I have to say that you are probably going to have to buy a new battery.
A battery that has sat for 2 years is going to be junk.
You can put a charge back into it but it's ability to hold that charge and provide the amps needed to crank the engine over just won't be there.
If you take that battery to any auto parts store they will test it for you with a load tester for free and tell you if it's any good for sure.
I would venture to say with pretty good certainty that it's not.

But then when you get the engine to crank over and it won't stay running the issue is most likely going to be a dirty carb but could be just bad old fuel.
In that case you have to siphon the old fuel out of the tank with a hose and replace it with fresh fuel.
You can remove the fuel feed line from the side of the carburetor and cranking over the engine will flush fresh fuel from the tank through the lines and the fuel pump.
It will be dark brown after 2 years and you'll know you're getting fresh gas when it goes more clear in color.
If you have an inline filter by the carburetor you should replace that with a paper element filter. Not a screen filter. A screen filter will still let debris into the carb and I never would recommend that.
Then once you have fresh gas to the carb.
The bowl of the carb needs to come off.
There's a center bolt in the bowl on the carb that will let the bowl come off.
You will need carb cleaner to spray around the float pivot and the needle valve above the float to disolve the gum and varnish.
Spray through every hole you can find at this point.
Put the bowl back on and see if it will fire up.
It should run, but if it runs rough you will need to take the entire carb off the engine and disassemble it completely to clean every passage in it.

This may sound daunting but it's not really that bad if you have some basic tools and a way to siphon the old fuel out of the tank.
Let me know if there's anything else I can help you with.
Customer: replied 4 years ago.

Thank you for your answer! I think I may have mislead you on the time the mower has not been used which has been about three monthes. I purchased the mower about two years ago. However, I believe your answer still covers the issue unless I hear further from you. I never have had an issue with the mower with exception to a backfire occasionally when I turn it off.
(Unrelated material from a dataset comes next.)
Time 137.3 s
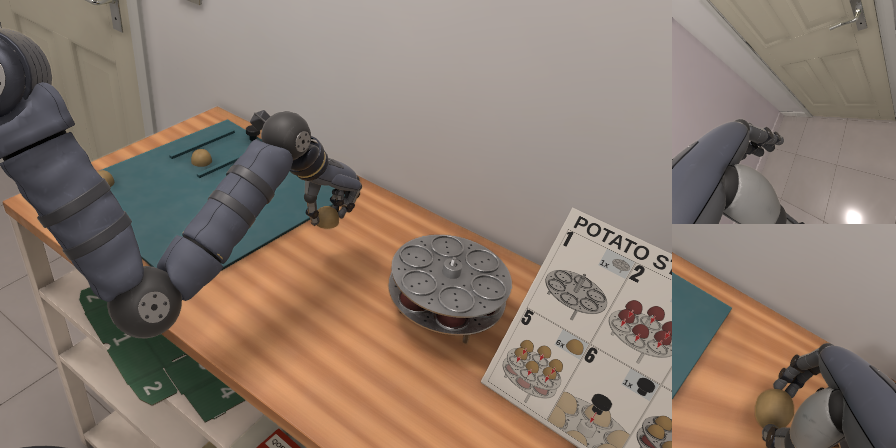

Yeah I still think your battery is probably shot. Getting 1 year out of a lawn and garden battery is about their limit most of the time.
I'd start with the battery. 3 months isn't really that long for a mower to sit so it should run on the fuel that's in it.
The backfire on shut down is a common trait to mower engines.
To reduce it as much as possible idle the engine down for 15 seconds before turning the key off.
The backfire is unburnt gas igniting from the heat of the exhaust causing the backfire.